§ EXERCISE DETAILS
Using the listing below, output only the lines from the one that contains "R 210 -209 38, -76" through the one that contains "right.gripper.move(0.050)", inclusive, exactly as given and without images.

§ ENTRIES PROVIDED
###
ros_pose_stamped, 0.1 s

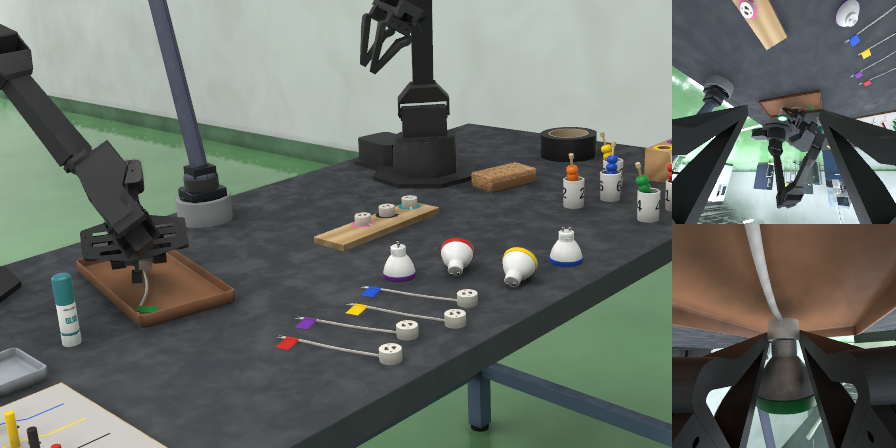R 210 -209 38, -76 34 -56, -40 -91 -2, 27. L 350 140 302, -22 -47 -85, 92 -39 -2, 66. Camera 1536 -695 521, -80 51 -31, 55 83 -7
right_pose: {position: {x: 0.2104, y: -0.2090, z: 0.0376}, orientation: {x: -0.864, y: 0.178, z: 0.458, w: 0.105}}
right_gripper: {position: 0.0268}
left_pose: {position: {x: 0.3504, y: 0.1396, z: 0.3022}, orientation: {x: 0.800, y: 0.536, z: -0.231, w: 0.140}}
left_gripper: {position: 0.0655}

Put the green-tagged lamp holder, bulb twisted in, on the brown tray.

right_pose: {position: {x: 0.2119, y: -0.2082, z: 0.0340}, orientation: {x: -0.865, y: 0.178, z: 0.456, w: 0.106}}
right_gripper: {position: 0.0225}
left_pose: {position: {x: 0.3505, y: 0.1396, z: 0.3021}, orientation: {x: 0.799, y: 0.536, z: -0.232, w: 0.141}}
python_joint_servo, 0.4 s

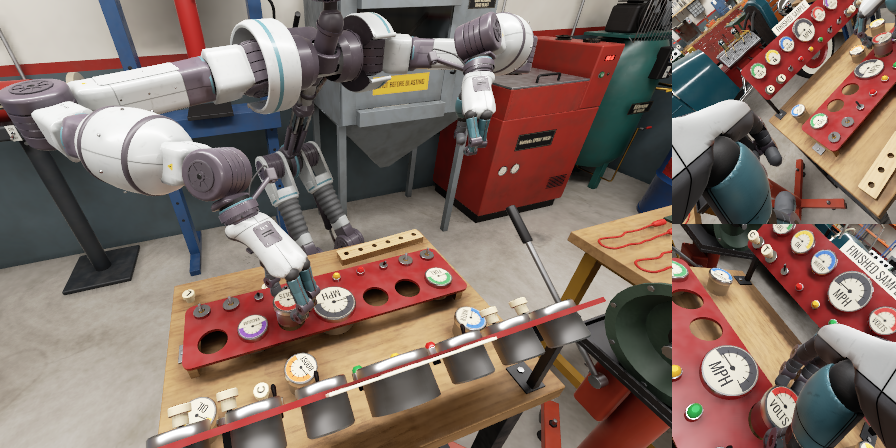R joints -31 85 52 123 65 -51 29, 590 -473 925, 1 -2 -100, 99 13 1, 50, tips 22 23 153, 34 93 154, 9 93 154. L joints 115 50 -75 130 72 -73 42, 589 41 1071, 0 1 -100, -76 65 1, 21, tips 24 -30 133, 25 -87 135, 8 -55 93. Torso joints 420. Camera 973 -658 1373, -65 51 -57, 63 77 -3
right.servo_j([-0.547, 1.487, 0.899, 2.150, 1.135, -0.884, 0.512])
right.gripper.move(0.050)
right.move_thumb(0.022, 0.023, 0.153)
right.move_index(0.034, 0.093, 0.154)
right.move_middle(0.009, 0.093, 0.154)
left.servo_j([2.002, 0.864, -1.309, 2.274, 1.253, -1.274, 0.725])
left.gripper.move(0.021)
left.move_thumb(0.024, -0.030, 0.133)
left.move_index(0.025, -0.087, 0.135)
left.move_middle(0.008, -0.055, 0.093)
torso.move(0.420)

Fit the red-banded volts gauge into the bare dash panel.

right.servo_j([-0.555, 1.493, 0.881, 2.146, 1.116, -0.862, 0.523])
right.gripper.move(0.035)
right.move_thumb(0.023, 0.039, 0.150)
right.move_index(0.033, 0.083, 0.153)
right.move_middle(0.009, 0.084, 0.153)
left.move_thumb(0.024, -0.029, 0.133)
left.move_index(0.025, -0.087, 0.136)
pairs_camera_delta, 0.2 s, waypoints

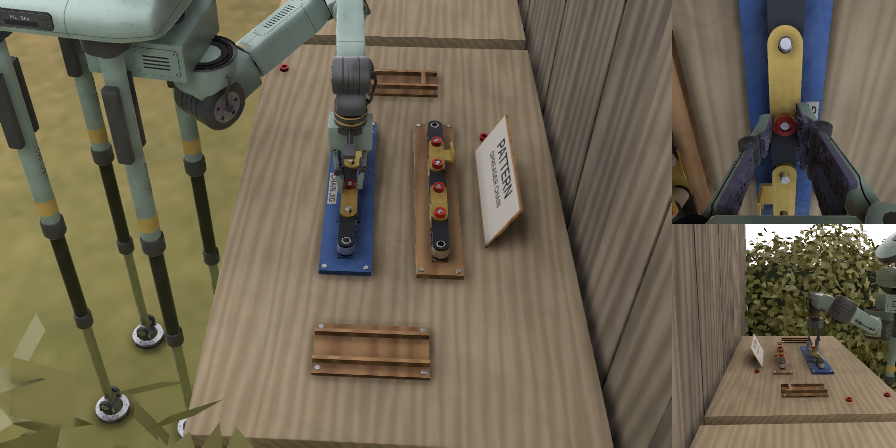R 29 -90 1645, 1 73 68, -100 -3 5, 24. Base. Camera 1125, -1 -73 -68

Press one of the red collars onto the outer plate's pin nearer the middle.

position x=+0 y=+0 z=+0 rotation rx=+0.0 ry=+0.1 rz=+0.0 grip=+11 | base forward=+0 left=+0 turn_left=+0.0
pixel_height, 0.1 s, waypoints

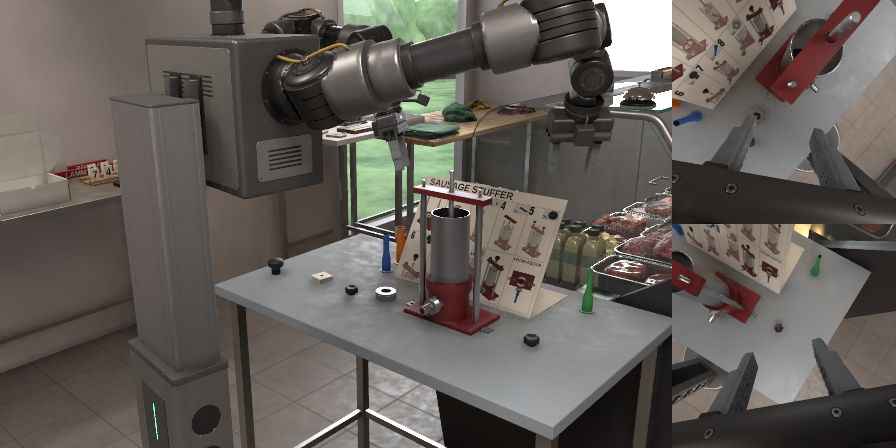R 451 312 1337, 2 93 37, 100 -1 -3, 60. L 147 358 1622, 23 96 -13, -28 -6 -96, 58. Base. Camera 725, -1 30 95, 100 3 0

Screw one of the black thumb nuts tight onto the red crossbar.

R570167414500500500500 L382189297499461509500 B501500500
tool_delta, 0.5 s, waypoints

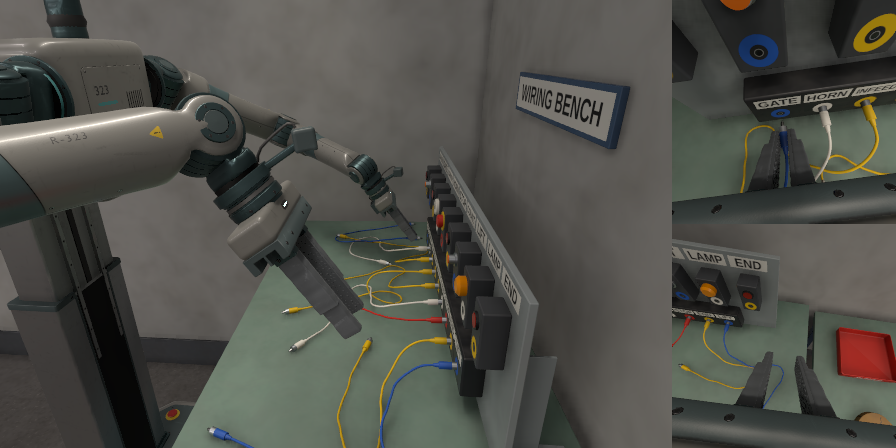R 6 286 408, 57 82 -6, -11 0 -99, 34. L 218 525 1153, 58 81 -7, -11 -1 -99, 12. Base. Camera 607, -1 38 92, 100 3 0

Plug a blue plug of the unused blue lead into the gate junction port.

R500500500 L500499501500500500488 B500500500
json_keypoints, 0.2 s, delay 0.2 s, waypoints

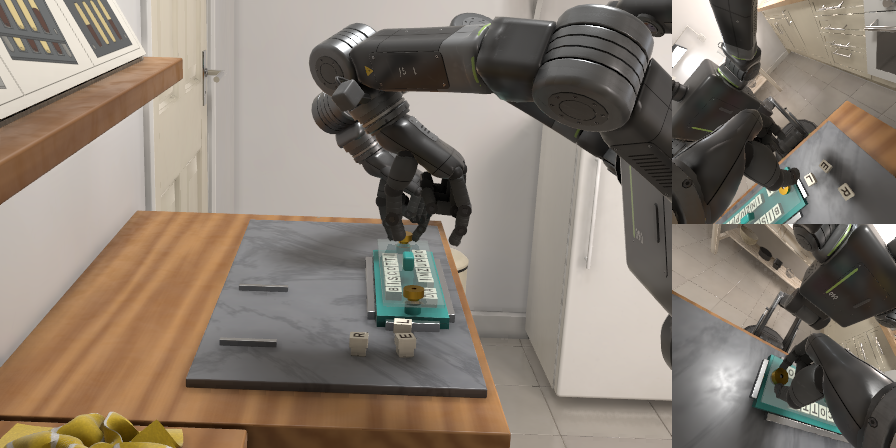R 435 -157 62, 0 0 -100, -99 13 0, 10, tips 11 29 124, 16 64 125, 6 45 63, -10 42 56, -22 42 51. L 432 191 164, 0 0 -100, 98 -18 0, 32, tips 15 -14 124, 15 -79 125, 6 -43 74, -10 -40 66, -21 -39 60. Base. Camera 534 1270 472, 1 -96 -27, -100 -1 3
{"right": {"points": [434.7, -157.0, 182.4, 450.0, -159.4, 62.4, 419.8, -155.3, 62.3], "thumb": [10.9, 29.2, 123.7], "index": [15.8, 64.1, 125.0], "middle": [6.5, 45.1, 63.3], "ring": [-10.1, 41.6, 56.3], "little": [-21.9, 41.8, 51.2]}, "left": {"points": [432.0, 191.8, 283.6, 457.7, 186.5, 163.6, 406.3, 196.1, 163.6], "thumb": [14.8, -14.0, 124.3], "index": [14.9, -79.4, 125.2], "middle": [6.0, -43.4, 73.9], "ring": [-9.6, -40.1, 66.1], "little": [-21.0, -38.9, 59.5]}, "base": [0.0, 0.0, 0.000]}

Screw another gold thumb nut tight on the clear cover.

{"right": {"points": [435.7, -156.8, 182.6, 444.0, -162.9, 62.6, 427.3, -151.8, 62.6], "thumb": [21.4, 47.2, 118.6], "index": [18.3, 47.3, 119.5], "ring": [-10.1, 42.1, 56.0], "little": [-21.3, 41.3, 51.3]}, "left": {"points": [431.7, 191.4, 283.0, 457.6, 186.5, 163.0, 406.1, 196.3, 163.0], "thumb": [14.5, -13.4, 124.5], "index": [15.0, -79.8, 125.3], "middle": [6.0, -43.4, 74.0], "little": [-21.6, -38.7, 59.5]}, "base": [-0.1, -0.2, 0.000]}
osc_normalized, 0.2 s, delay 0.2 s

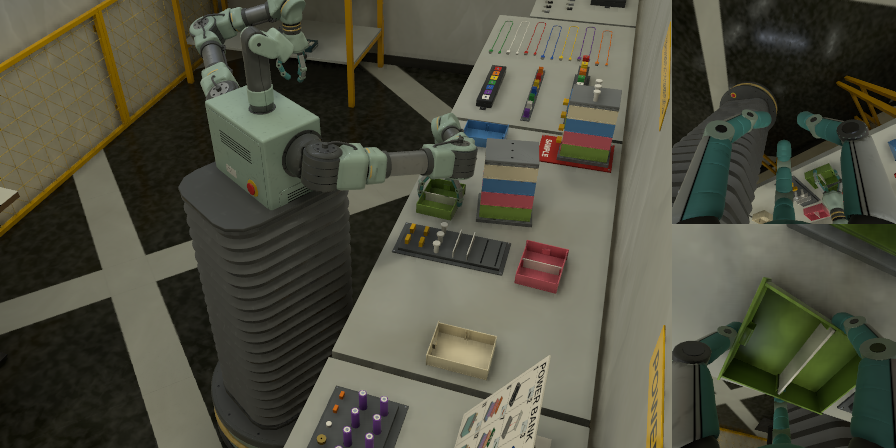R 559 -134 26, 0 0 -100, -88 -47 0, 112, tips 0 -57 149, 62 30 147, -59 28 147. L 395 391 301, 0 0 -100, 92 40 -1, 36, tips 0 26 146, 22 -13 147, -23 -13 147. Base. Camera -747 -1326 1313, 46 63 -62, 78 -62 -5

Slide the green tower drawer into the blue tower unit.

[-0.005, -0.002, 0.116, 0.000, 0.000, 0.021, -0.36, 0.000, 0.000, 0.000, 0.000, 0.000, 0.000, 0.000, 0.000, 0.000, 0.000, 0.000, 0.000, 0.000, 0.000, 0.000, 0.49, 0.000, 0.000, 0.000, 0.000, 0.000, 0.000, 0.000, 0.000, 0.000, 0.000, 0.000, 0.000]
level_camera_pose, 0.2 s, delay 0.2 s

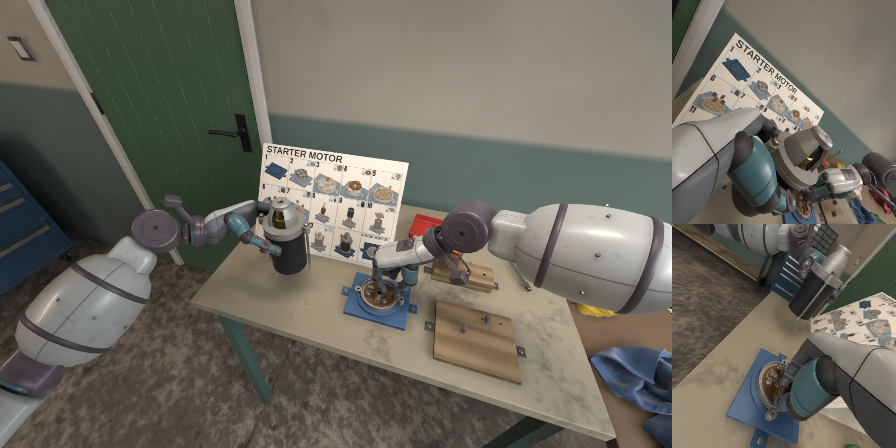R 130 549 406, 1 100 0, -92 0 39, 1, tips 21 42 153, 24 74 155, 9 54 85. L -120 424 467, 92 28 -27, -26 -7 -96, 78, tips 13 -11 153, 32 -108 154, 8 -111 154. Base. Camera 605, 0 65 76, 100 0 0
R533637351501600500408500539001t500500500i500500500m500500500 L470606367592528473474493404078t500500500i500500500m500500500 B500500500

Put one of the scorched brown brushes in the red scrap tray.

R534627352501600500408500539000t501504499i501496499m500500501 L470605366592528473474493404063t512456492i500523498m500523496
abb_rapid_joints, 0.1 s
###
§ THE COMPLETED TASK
R 210 -209 38, -76 34 -56, -40 -91 -2, 27. L 350 140 302, -22 -47 -85, 92 -39 -2, 66. Camera 1536 -695 521, -80 51 -31, 55 83 -7
right_pose: {position: {x: 0.2104, y: -0.2090, z: 0.0376}, orientation: {x: -0.864, y: 0.178, z: 0.458, w: 0.105}}
right_gripper: {position: 0.0268}
left_pose: {position: {x: 0.3504, y: 0.1396, z: 0.3022}, orientation: {x: 0.800, y: 0.536, z: -0.231, w: 0.140}}
left_gripper: {position: 0.0655}

Put the green-tagged lamp holder, bulb twisted in, on the brown tray.

right_pose: {position: {x: 0.2119, y: -0.2082, z: 0.0340}, orientation: {x: -0.865, y: 0.178, z: 0.456, w: 0.106}}
right_gripper: {position: 0.0225}
left_pose: {position: {x: 0.3505, y: 0.1396, z: 0.3021}, orientation: {x: 0.799, y: 0.536, z: -0.232, w: 0.141}}
python_joint_servo, 0.4 s

R joints -31 85 52 123 65 -51 29, 590 -473 925, 1 -2 -100, 99 13 1, 50, tips 22 23 153, 34 93 154, 9 93 154. L joints 115 50 -75 130 72 -73 42, 589 41 1071, 0 1 -100, -76 65 1, 21, tips 24 -30 133, 25 -87 135, 8 -55 93. Torso joints 420. Camera 973 -658 1373, -65 51 -57, 63 77 -3
right.servo_j([-0.547, 1.487, 0.899, 2.150, 1.135, -0.884, 0.512])
right.gripper.move(0.050)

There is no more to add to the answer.